It is not clear what your actual financial budget is per GPU. You may want to clarify that to allow for more specific recommendations.

I have worked quite a bit on this topic, as have many other most notably gunrock;

As njuffa mentioned you want a GPU with high memory bandwidth, and the Pascal generation is not better in this regard when compared to Maxwell.

your best choice would be to find a used GTX 980ti which has 336 GBs of memory bandwidth. I think EVGA still sells them new at about as low as $400, though right now they are more expensive.

Your other best option would be the Pascal GTX 1070.

I checked a few websites, and new EVGA GTX 980 Ti do indeed still seem to be available, but are priced in the $700+ range. I see used / refurbished ones offered for as low as $399.

Thank you very much guys!

Actually, a intend to use gunrock in my studies. I am avaliating others gpus libraries too. I will have to integrate and run with spark.

I live in Brazil. Its difficult to import this stuff, lots of taxes and fees, delivery is VERY slow.

These are the prices in Brazil, used items.

GTX 980ti, gtx 1070 and tesla c2075, similar prices, between $460 to $500 each

tesla m2090, around $280 each

Gtx 1060, $360 each.

Well, after reading your advices I belive that I should by the gtx 1070! Thanks again!!

Another doubt!

I use two identical desktops, intel dx79to motherboard, 32gb RAM, i7 3780, 4tb sata3 hdd, 500gb sata2 hdd (boot only).

Do I need an additional display adapter? Can I use the gtx 1070 as display adapter while running my programs?

Do you guys know if this hardware is compatible with my needs?

Thanks a lot

Generally speaking, you can use the same GPU to drive the display and to run compute kernel kernels. However, when you do that, the operating system will impose a time limit on the run time of kernels, as a GPU cannot serve the GUI and run a kernel at the same time, and the OS must ensure that the GUI doesn’t “freeze” for extended periods of time. A typical “watchdog” timer limit is two seconds. There are OS specific ways of increasing the time limit, but the usability of the machine may be diminished, as the machine will be unresponsive whenever a CUDA kernel is running.

One way around this is to use two GPUs, one powerful expensive one for use with CUDA, and a cheap (~ $50) one to drive the display, and excluding the powerful GPU from connection with the display. Maybe CudaaduC can tell us whether that kind of setup is really necessary when working with graph algorithms, I don’t have sufficient hands-on experience.

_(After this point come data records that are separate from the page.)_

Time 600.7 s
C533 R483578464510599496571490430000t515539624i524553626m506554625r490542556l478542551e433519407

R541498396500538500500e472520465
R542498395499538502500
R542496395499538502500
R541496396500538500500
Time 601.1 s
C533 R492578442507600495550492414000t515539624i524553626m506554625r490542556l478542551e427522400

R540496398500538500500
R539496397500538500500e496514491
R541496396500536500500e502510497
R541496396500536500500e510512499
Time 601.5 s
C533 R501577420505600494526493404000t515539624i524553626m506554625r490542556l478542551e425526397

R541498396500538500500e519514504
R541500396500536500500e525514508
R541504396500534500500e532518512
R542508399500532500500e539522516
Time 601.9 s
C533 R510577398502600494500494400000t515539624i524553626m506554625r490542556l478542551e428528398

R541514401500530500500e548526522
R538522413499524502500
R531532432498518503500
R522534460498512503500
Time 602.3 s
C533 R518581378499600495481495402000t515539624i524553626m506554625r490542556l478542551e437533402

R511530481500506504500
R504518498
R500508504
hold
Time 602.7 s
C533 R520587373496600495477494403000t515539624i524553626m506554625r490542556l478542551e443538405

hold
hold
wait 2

You can run CUDA kernels using the GPU which is connected to your display without major issue. If you disable the watchdog timer then you can run even long kernels, but the display may be frozen (at least partially) during that run. Using this display GPU may result in slightly decreased performance when compared to the same application being run on a GPU with no video out.

As njuffa mentioned the best option is have a cheap GPU for display, and a “compute” GPU in another slot for CUDA applications. Need to have a motherboard which can support 2 GPUs at PCI-E 3.0 x16 with a CPU which has 40 lanes. Then you stick a lesser cheap GPU in a slot with the video out, and the more powerful GPU in another slot. CUDA applications usually will default to the better GPU, but you can also directly choose a GPU via cudaSetDevice().

For graph algorithms you need high GPU device memory bandwidth, and the fastest possible host-device and device-host memory bandwidth. For the configuration listed above the host-device and device-host copy times will be in the 11-13 GBs range with 2 copy engines for concurrent memory transfers in opposite directions. But you need a motherboard and CPU which can maximally support that specific hardware configuration.

Thank you njuffa, thank you CudaaduC

Well, unfortunately, I can not afford to buy new motherboards/processors at the moment.

CudaaduC, I don’t know if fully understood what you’d said. I don’t know much stuff about hardware. But before asking about hardware I will explain deeper my needs.

I am going to use these 2 computers AT HOME, to study CUDA programming, get used on Apache Stark, test several algorithms and gpu graph libraries (gunrock, medusa, …), test maximum size of graph I could handle in my system, …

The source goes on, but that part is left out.